One of the places replicator dynamics have been used in complexity related results, is by Marcello Pelillo and co-authors as a heuristic for solving max-clique (reduce max-clique to quadratic programming, solve quadratic programming by using replicator dynamics as your heuristic):

[1] Immanuel M. Bomze, and Marcello Pelillo [2000]. "Approximating the Maximum Weight Clique Using Replicator Dynamics." IEEE Transactions on Neural Networks 11(6)

[2] Marcello Pelillo, and Andrea Torsello [2006]. "Payoff-Monotonic Game Dynamics and the Maximum Clique Problem." Neural Computation 18: 1215-1258.

You can use their results to show that many natural question associated with evolutionary stable strategies are NP-hard (this kind of addresses question 2).
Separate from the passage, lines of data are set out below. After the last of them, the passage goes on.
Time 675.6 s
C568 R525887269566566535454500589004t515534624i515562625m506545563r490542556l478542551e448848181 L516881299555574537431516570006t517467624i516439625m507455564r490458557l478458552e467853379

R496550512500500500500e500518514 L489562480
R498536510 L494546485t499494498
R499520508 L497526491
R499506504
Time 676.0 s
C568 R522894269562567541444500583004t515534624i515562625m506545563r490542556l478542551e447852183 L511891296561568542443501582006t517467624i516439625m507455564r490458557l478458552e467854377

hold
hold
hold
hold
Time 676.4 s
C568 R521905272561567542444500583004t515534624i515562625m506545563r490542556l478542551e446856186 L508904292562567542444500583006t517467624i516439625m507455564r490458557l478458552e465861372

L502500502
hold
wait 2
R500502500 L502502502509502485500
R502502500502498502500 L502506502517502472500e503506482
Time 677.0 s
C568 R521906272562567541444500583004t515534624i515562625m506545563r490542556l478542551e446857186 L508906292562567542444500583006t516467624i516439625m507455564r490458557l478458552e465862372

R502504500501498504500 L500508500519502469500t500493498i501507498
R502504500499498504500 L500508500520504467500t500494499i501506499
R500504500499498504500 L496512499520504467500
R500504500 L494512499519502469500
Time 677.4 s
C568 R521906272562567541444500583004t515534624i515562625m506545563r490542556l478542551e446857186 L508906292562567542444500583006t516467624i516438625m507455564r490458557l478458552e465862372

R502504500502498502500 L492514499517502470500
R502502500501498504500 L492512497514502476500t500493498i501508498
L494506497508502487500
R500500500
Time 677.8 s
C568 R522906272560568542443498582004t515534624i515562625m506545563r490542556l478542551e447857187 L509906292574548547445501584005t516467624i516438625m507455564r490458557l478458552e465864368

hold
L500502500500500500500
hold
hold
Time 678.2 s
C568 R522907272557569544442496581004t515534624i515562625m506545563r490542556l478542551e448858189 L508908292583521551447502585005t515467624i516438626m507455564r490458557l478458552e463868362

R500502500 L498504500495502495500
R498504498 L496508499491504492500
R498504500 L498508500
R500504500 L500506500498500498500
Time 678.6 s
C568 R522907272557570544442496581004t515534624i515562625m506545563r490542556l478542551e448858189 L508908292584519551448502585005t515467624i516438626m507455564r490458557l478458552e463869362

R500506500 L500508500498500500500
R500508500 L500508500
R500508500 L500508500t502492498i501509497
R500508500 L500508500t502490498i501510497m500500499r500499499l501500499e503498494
In fact, Etessami & Lochbihler showed that it is worse than that and the question of ESS existence is both NP and coNP-hard, but in $\Sigma^P_2$. Recently, Conitzer tightened this to show that "does an ESS exist?" is a $\Sigma^P_2$-complete problem.

[3] Kousha Etessami, and Andreas Lochbihler [2008] "The computational complexity of evolutionarily stable strategies". International Journal of Game Theory, 37(1): 93-113. (First available in 2004 as ECCC tech report TR04-055).

[4] Vincent Conitzer [2013] "The exact computational complexity of evolutionarily stable strategies". The 9th Conference on Web and Internet Economics (WINE). (pdf).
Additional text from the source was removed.